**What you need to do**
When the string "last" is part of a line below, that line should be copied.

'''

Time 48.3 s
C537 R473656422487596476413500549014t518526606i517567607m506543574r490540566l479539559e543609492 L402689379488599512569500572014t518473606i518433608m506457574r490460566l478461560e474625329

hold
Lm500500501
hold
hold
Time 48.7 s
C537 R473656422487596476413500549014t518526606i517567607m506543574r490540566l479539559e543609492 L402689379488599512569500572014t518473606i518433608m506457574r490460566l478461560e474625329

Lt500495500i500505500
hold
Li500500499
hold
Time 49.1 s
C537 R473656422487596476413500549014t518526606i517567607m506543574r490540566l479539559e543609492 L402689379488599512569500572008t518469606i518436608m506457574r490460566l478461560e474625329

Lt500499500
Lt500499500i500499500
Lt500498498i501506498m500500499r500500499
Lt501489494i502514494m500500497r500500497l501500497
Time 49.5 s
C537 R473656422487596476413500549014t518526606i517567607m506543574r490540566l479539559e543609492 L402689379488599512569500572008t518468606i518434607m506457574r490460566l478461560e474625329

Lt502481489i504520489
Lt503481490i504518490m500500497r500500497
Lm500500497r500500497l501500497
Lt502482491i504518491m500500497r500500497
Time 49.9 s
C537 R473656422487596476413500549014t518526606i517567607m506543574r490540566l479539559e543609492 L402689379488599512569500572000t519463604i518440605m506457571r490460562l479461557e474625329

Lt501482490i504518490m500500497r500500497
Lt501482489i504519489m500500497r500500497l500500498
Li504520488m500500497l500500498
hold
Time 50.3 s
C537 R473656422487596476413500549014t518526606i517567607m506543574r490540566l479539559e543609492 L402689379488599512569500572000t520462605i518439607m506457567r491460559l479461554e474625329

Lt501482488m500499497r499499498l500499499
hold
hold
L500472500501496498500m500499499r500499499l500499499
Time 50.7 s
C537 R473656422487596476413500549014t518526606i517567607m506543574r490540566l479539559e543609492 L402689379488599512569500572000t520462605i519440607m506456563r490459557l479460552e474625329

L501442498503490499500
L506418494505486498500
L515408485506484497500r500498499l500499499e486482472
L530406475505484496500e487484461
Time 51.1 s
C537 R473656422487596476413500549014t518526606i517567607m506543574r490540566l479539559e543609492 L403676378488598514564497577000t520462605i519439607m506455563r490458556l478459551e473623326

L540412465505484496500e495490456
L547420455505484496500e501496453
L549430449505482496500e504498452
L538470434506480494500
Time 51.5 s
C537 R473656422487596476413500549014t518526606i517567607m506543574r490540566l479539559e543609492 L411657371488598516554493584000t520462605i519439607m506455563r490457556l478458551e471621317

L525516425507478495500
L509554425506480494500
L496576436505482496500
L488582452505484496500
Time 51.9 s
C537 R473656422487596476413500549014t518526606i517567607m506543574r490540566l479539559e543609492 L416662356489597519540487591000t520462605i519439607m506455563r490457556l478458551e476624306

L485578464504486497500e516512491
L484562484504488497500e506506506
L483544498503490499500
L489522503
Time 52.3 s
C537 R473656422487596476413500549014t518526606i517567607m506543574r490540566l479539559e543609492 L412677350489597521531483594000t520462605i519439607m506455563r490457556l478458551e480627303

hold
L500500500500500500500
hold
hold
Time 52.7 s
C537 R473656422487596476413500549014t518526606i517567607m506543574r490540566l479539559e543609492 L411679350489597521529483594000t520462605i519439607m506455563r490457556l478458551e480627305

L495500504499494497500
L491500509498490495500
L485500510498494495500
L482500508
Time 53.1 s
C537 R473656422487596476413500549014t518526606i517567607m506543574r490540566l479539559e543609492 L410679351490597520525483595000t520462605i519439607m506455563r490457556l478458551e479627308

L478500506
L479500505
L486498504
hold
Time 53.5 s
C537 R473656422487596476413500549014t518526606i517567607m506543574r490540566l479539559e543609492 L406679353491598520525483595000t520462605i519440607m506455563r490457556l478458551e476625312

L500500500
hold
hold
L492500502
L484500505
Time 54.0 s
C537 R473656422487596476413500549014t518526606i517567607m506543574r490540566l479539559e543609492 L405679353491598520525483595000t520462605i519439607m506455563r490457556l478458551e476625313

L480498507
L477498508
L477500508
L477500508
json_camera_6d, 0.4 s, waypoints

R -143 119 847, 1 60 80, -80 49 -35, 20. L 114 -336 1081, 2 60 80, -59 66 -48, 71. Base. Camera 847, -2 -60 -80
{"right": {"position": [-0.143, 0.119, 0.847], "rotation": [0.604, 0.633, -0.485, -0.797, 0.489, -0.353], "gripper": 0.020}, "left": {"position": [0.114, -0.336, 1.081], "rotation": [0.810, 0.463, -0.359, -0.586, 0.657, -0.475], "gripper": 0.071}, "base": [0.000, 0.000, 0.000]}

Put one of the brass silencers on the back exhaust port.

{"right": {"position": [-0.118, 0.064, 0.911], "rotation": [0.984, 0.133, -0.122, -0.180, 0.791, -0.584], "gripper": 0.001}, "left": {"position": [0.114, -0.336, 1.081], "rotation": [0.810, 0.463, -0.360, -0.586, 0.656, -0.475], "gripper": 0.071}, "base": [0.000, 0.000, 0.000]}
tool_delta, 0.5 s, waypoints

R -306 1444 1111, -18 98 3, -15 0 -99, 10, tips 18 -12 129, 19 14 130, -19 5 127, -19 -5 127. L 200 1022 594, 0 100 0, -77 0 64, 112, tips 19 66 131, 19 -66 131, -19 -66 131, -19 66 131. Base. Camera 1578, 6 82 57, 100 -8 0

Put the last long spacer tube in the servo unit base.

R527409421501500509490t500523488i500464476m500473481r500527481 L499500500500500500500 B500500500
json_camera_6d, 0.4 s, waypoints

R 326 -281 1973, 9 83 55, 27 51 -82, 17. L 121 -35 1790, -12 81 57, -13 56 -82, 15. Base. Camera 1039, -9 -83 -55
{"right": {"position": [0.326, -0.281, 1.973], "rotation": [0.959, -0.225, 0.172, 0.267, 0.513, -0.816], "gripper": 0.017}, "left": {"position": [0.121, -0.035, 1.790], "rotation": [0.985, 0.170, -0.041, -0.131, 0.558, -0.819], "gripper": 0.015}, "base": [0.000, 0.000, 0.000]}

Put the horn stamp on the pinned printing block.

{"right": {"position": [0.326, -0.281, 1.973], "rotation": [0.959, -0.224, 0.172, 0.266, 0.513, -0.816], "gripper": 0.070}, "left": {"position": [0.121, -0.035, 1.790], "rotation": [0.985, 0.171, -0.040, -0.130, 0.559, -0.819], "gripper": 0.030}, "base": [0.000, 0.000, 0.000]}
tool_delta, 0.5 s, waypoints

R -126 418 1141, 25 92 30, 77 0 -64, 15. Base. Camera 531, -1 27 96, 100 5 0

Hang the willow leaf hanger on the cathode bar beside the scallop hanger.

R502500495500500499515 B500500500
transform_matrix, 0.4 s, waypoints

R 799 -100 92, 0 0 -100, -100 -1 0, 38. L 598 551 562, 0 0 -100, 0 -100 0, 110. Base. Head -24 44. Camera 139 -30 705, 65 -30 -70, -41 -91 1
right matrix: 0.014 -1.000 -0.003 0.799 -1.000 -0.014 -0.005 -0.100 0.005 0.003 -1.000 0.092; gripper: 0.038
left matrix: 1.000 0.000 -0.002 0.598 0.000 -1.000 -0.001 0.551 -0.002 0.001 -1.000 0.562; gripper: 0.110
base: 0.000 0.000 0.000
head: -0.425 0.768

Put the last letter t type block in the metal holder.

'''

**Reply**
Put the last long spacer tube in the servo unit base.
Put the last letter t type block in the metal holder.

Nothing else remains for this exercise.